En la guerra comercial, China contraataca y aplica nuevos aranceles a bienes de EE UU


El presidente Donald Trump acusó a China de querer interferir en las elecciones legislativas al atacar a granjeros y trabajadores estadounidenses en la guerra comercial que libran las mayores economías del mundo.


Las acusaciones de interferencia electoral se sumaron a un panorama ya cargado tras el anuncio el lunes de que EE UU impondrá nuevos aranceles a las importaciones desde China por 200.000 millones de dólares, a los que Beijing respondió con 60.000 millones de dólares anuales en “represalia”.

Pero Trump, en un momento en que el partido Republicano teme perder bancas en las legislativas de noviembre próximo, cree que China está llevando las represalias a la arena política. Este tema adquiere un cariz aún más sensible después de las acusaciones de que Rusia interfirió en las elecciones que llevaron a la sorpresiva elección del polémico magnate en 2016.

“China ha estado aprovechándose de EE UU en materia comercial durante muchos años. Sé bien cómo detener esto”, escribió Trump en Twitter. En medio de la escalada de aranceles, Trump lanzó una última advertencia. “Va a haber una represalia inmensa y rápida contra China si nuestros agricultores, rancheros y/o trabajadores industriales son golpeados”, dijo.

La anterior salva de gravámenes que impuso China golpeó de lleno a la producción agropecuaria de EE UU, con aranceles para la carne de cerdo y la soja, producidos en estados como Illinois, Kansas y Minnesota, que están en juego en las legislativas de noviembre.

Según las últimas encuestas realizadas por NBC News/Marist la guerra comercial, un pilar de la política de Trump, es algo impopular en seis estados clave: Illinois, Indiana, Missouri, Pensilvania, Tennessee y Texas.

Trump aumentó la presión sobre Beijing con una nueva artillería de aranceles que entrará en vigor el 24 de septiembre tras la cual casi la mitad de los bienes chinos serán gravados con tasas, lo cual encarece de forma instantánea los precios para las empresas y los consumidores.

El presidente estadounidense cree que la reformulación del tablero comercial internacional debería haber sido hecha hace tiempo y su promesa de atacar a China en este sentido fue clave en las elecciones.

“Durante meses hemos urgido a que China cambie estas prácticas injustas y que dé un trato justo y recíproco a las empresas estadounidenses”, dijo Trump en un comunicado. “Estas prácticas constituyen claramente una grave amenaza a la salud y prosperidad a largo plazo de la economía de EE UU”, agregó.

La primera fase del 24 de septiembre hasta el final del año impondrá una tasa del 10% a las importaciones provenientes de China, que después -desde el 1 de enero- saltará al 25%, para dar tiempo a las empresas a buscar soluciones.
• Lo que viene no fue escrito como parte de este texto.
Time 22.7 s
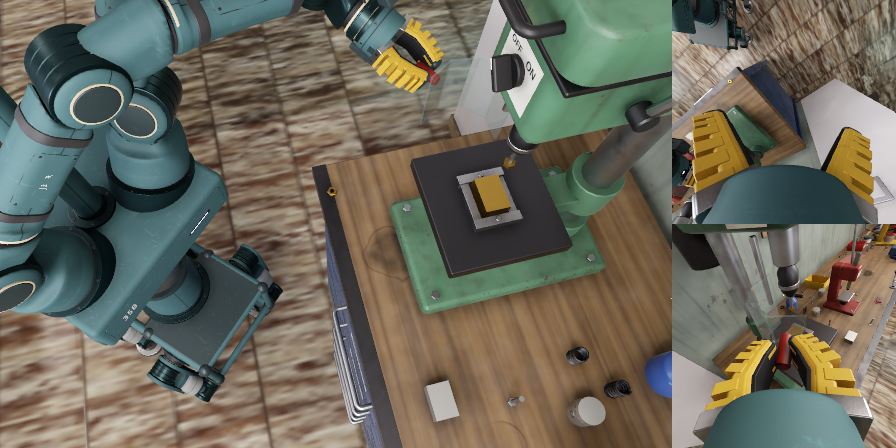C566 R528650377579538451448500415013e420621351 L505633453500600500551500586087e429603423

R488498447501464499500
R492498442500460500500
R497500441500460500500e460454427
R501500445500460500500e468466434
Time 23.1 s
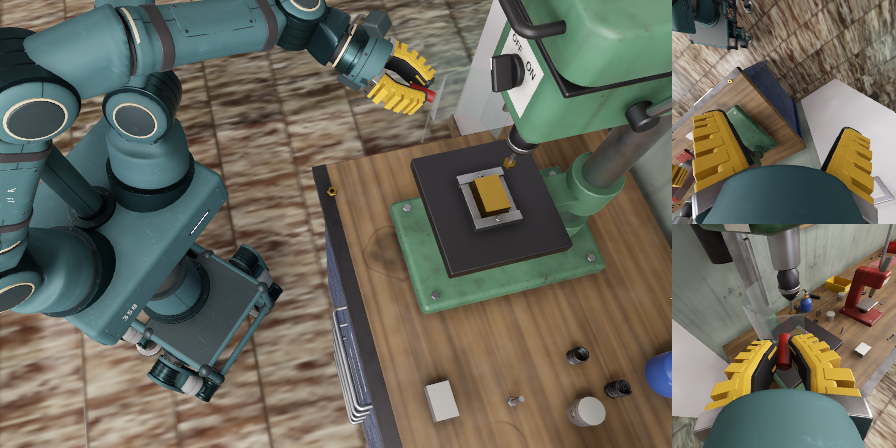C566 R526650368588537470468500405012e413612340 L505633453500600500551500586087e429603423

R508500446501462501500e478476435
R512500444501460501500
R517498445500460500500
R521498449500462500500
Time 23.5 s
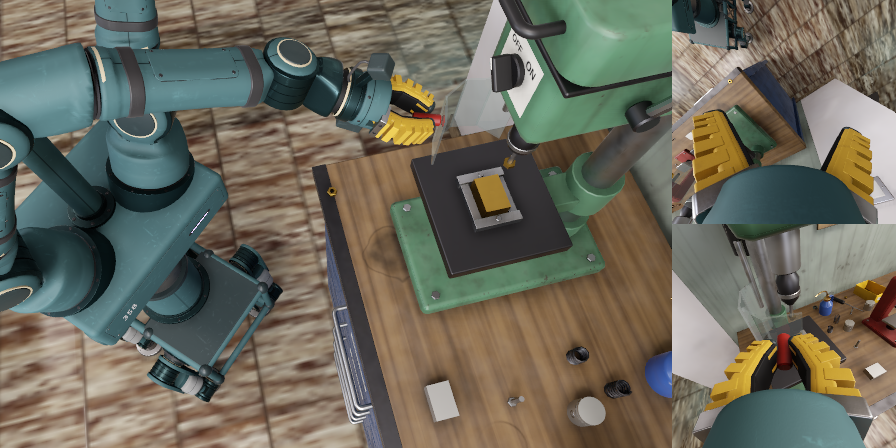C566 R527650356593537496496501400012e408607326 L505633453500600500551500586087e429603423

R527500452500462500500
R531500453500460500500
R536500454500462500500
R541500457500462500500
Los dos gobiernos ya decretaron aranceles del 25% sobre 50.000 millones de dólares en bienes mutuos. Trump amenazó el lunes con agregar otros productos chinos por valor de 267.000 millones de dólares a la lista de bienes sancionables si Beijing anunciaba medidas en represalia. Eso aumentaría el total afectado por los impuestos estadounidenses a 517.000 millones, cubriendo casi todo lo que el país asiático vende a EE UU, que exporta a esa nación 130.000 millones en bienes.

TRASFONDO DE LA PULSEADA

El meollo de la guerra comercial son las quejas estadounidenses de que China planea quitarle el dominio tecnológico a EE UU. Esos planes incluyen la iniciativa “Hecho en China 2025”, que pide crear poderosas entidades de ese país para competir en robótica y otros campos.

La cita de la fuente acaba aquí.